A sentence this compact is basically a trap door: it sounds like a liberal reassurance and lands like an indictment. John Ralston Saul pairs the warm, civic language of equality with the cold, structural fact of inequality, then welds them together with the word "right". That’s the whole move. Inequality isn’t framed as an accident, or even as a regrettable byproduct of freedom; it’s reframed as an entitlement, a claim protected by the same moral vocabulary we use to defend dignity.

The intent is to expose how modern democracies launder hierarchy through rights-talk. By saying everyone has an equal right, Saul mimics the egalitarian cadence of constitutional rhetoric, then twists it: if inequality becomes a right, opposition to it starts to look like intolerance. The subtext is about consent.

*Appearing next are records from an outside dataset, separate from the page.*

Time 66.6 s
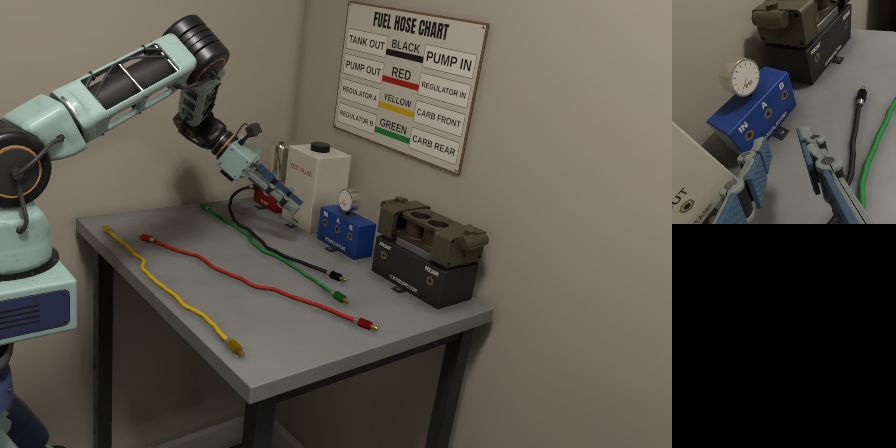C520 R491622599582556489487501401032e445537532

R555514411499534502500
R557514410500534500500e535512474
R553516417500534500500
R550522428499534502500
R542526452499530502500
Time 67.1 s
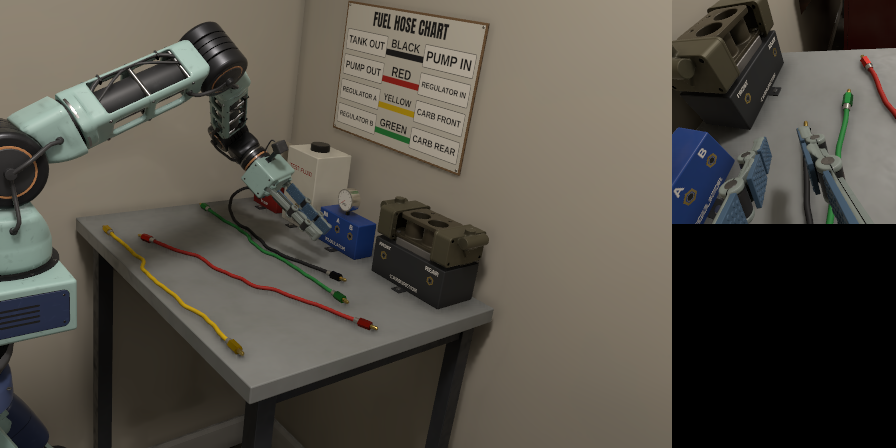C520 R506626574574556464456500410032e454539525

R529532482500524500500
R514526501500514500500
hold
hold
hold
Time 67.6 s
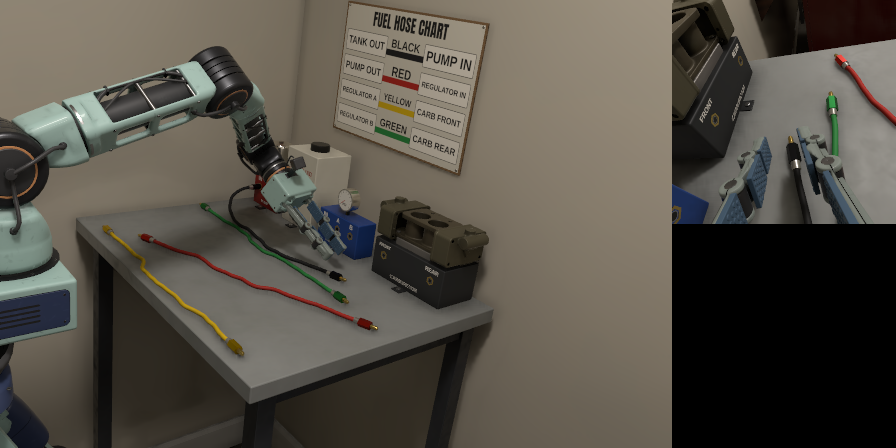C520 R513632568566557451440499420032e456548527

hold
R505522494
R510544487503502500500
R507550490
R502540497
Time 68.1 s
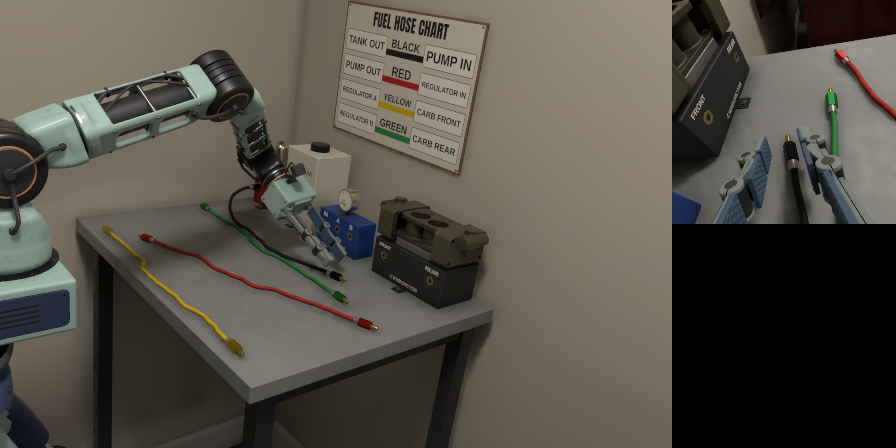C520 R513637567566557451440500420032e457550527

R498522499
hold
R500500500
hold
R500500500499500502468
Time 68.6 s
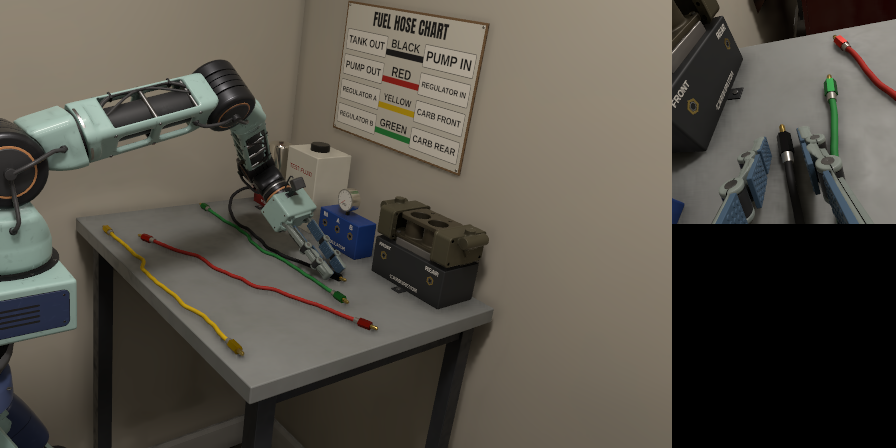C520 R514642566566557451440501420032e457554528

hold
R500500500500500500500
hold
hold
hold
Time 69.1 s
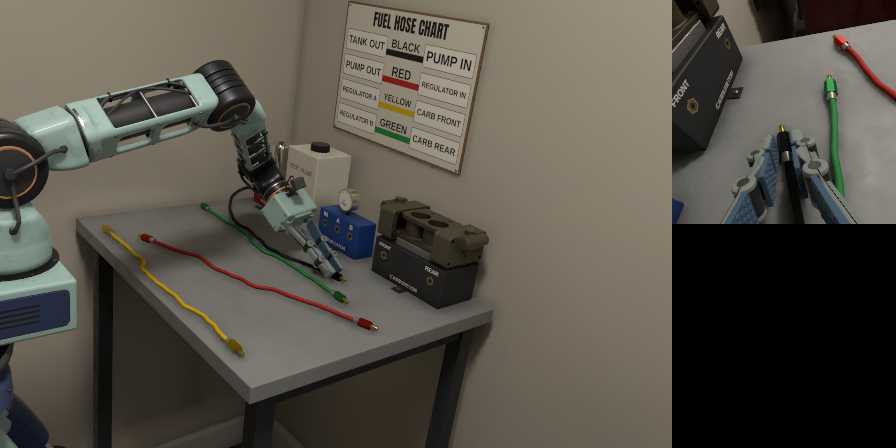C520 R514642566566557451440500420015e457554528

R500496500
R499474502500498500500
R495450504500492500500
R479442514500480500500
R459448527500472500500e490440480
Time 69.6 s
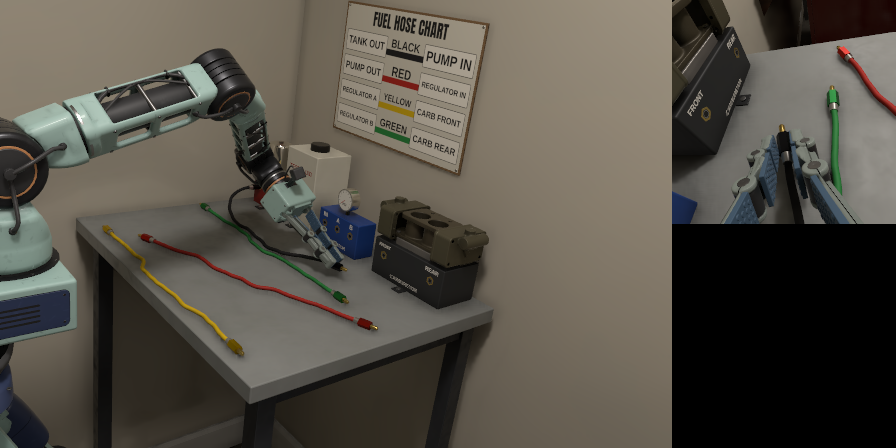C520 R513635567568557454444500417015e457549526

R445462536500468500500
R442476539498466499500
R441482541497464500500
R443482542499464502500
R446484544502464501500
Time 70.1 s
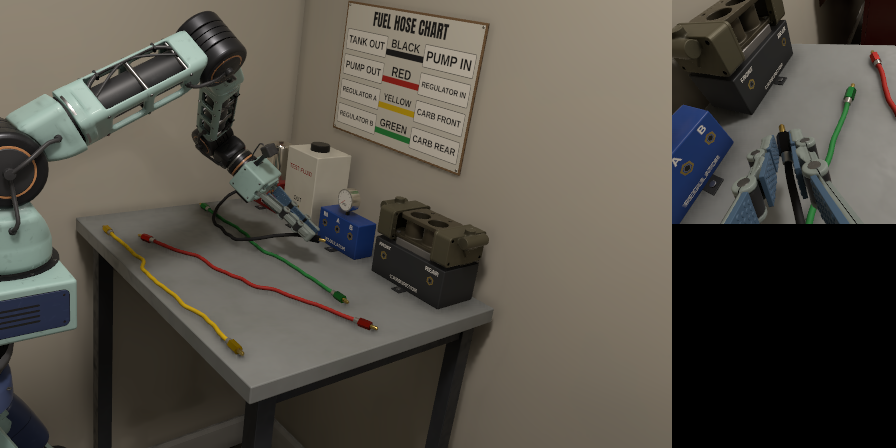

We don’t merely endure gaps in wealth, status, and power; we get trained to narrate them as legitimate outcomes of a fair game. The phrase also hints at the comforting fiction of equal starting lines: if everyone is equally entitled to the system, then whatever the system produces can be treated as morally neutral.

Contextually, Saul’s work often circles the failures of managerial politics and the way public life gets reduced to technocratic inevitabilities. This quip reads like a critique of late-20th-century neoliberal common sense: deregulate, privatize, call it choice. The brilliance is its deadpan symmetry. It doesn’t argue; it mirrors the logic back to you until it looks grotesque.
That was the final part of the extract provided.